Review: Lutes, Viols and Temperaments by Mark Lindley

Reviewed by Edward L. Kottick

Originally published in American Lutherie #2, 1985 and Big Red Book of American Lutherie Volume One, 2000



Lutes, Viols and Temperaments
Mark Lindley
Cambridge University Press, 1984
Out of print (1999)

This book represents a landmark of scholarship that cannot be ignored by those who deal with fretted string instruments, whether scholar, maker, or player. Mark Lindley, one of the world’s experts on this complex subject, summarizes everything that can at present be said about the ways in which theorists and performers viewed the problem of temperament on fretted string instruments between ca. 1520 and ca. 1740. He does a brilliant job of sorting out the writers.

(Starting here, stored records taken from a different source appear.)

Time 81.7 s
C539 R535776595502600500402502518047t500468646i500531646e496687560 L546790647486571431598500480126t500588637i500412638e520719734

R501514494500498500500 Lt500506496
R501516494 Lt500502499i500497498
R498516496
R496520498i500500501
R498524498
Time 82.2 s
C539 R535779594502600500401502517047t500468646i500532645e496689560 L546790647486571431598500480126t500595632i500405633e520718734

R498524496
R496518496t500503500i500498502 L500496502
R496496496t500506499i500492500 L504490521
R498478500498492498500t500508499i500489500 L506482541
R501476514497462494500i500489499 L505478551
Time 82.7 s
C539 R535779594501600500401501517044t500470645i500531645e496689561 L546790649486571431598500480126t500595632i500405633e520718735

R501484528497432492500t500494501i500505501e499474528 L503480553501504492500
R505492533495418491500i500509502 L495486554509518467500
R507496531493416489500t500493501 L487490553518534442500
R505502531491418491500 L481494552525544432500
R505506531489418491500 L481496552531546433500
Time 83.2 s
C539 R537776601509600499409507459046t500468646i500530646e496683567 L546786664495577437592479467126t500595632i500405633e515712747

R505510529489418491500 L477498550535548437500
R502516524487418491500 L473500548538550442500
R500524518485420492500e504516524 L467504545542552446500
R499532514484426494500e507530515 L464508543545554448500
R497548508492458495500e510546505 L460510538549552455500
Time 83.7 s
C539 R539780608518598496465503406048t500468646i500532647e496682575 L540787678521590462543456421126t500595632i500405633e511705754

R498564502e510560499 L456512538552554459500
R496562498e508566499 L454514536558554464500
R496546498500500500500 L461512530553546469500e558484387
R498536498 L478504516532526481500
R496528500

He explains how some of them misunderstood the mathematical principles involved in reckoning temperament, and he shows how many of them, in turn, have been misinterpreted by modern scholars.

The information is laid out clearly. Quotations from original sources have the English translation in parallel columns: thus, if Lindley draws an inference from the primary material, you are free to disagree and draw your own. The mathematics of temperament are presented clearly and, in many cases, masterfully, as in his explication of the distinction between the ratio of 18:17 and 12th root of 2.